Las leyes mexicanas obligan al gobierno federal a no inmiscuirse en asuntos de otras naciones. Propone la solución de los conflictos por la vía pacífica, por el diálogo, por la negociación. Por principios, lo único que tienen obligación de hacer los gobiernos, del signo ideológico que sean, es llamar a la paz.

La Embajada israelí lamenta que México no adopte “condena enérgica” contra ataques de las milicias palestinas. Y no lo hará, aunque provoque la ira del bando que, ahora, se siente agredido, pero que también agrede a su contrario. Y no sólo con misiles, sino en el cotidiano de la vida, jun verdadero apartheid en contra de la población, de la ciudadanía palestina, en la propia Jerusalén, la ciudad sagrada para judíos, palestinos y millones de cristianos de todas las confesiones.

El Presidente Andrés Manuel López Obrador no está autorizado para tomar partido en una conflagración entre dos enemigos, menos cuando la venganza los anima. Los palestinos se sienten sumamente agredidos por el gobierno de los judíos – muchos judíos también condenan la política segregacionista de su gobierno en contra de los palestinos, No se olvide que el Estado de Israel fue fundado en las postrimerías de la segunda guerra, en territorio palestino. Y fue una terrible, injusta decisión de las potencias occidentales agrupadas en las Naciones Unidas.

Y, además, a los judíos se les olvidó que Adolf Hitler ordenó la matanza de alrededor de 6 millones de judíos. En México, los mexicanos celebran con dolor y lágrimas los aniversarios de esa matanza en Europa, particularmente en Alemania, perpetrada por un loco de atar como lo era el dictador. No sé si desear que judíos y palestinos pudieran convivir en armonía. Lo veo difícil. Casi imposible.
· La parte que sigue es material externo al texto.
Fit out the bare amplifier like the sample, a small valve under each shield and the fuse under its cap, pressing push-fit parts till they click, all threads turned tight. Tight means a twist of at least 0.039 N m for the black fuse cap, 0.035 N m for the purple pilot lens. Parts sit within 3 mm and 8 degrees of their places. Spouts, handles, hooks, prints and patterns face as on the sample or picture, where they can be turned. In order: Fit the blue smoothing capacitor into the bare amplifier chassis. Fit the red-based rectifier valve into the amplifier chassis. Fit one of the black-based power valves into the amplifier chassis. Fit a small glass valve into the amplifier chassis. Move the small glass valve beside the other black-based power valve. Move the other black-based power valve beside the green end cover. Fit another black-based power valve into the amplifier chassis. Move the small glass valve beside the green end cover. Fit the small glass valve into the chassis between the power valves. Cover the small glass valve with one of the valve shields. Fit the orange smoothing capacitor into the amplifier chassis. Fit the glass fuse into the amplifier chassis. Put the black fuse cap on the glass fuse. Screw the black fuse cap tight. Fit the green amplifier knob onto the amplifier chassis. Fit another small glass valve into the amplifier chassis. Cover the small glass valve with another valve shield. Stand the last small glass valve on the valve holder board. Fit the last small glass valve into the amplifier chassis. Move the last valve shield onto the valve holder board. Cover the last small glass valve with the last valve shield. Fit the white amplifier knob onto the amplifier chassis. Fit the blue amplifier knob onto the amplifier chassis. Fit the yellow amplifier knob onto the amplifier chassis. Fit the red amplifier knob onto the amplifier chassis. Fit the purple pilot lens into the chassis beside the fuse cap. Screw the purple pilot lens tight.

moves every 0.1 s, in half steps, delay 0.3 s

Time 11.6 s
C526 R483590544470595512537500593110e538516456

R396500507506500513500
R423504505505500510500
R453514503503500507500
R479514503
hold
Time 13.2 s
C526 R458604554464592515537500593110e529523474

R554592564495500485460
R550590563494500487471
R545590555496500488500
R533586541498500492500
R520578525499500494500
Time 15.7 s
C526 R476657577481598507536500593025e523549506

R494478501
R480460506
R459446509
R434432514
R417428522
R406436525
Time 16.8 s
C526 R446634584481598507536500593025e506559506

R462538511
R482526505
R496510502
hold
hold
Desde los ancianos tiempos bíblicos, aquellas llamadas Tribus de Israel eran guerreristas, muy violentas y hasta imaginaron que un jovencito, cuyo nombre era David, mató al gigante Goliat, guerrero filisteo con cuyo ejército peleaban los soldados israelitas. Pero actualmente no hay milagros como los inventados por la tradición judeo cristiana.

Ahora, desde la fundación del Estado de Israel en territorio palestino, los gobiernos del Estado de Israel quieren, a toda costa, expulsar a los palestinos de su propia tierra… donde hay mucha injusticia, violación de derechos humanos, represión, encarcelamiento y maltrato, entre otras malas leches qué lamentar.

Más que condenar, la Comunidad Internacional tiene la obligación de analizar los hechos que ocurren y buscar soluciones que lleven a la paz. Pero no habrá paz mientras haya odio entre pueblos y naciones. Pero no todo terminará ni con las condenas a “los terroristas” de Hamás, ni a los “ejércitos legales” de Israel. Éste anunció ayer lunes que el país pasaba a la ofensiva total contra Gaza. México pacifista no puede estar de acuerdo más que con la paz.